In economic news, the US economy grew less than previously estimated in the third quarter, according to figures released on Thursday by the Commerce Department.
GDP for July to September was revised down to 4.9% from 5.2% in the second estimate. Economists were expecting growth to be unrevised.
Meanwhile, the number of Americans filing new claims for unemployment benefits rose just marginally last week, hinting at a strengthening economy. Initial claims for state unemployment benefits increased 2,000 to a seasonally adjusted 205,000 for the week ended December 16th, the US Labor Department said. Economists had forecast 215,000 claims for the latest week.
IG analyst Axel Rudolph said the still-strong strong US GDP expansion, initial jobless claims rapidly falling US Treasury yields gave US stock indices another boost.
"While they are back trading close to their recent record highs, european equity indices see a session in the red. Worse than expected UK retail sales put a dampener on the FTSE 100's advance after three straight days of gains," he said.
In Britain, official figures showed government borrowing excluding public sector banks came in at £14.3bn. This was below November 2022’s £15.2bn but above consensus forecasts of £13bn. It also marked the fourth highest November borrowing since monthly records began in 1993.

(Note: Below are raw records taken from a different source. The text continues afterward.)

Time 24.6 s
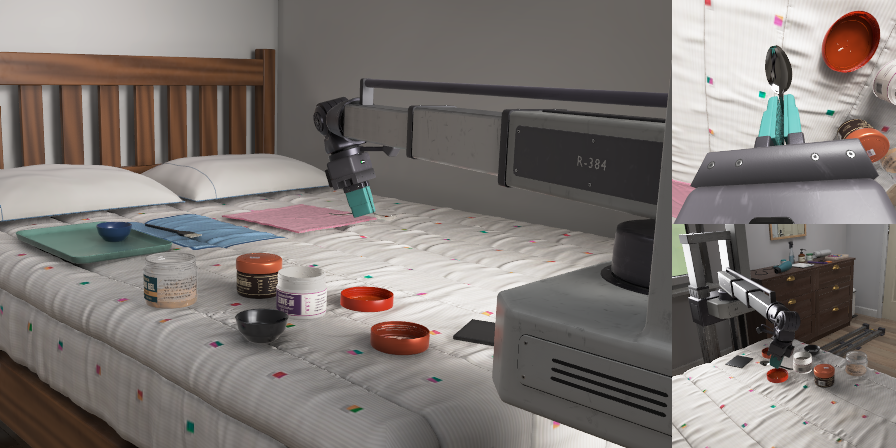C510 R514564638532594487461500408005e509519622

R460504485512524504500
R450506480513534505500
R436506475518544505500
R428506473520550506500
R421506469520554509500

Debt interest payments for November surpassed all monthly November figures on record since 1997, coming in at £7.7bn.
Investors were also mulling the latest Distributive Trades Survey from the Confederation of British Industry, which showed the downturn in the retail sector deepened in December following a disappointing festive period.
The CBI’s retail sales balance fell to -32 from -11 in the year to November. This marked the eighth consecutive monthly decline.
On a day thin on any major corporate news, Vodafone shares made small gains on a report that Swisscom is weighing a possible offer for the telecom operator's Italian business next year.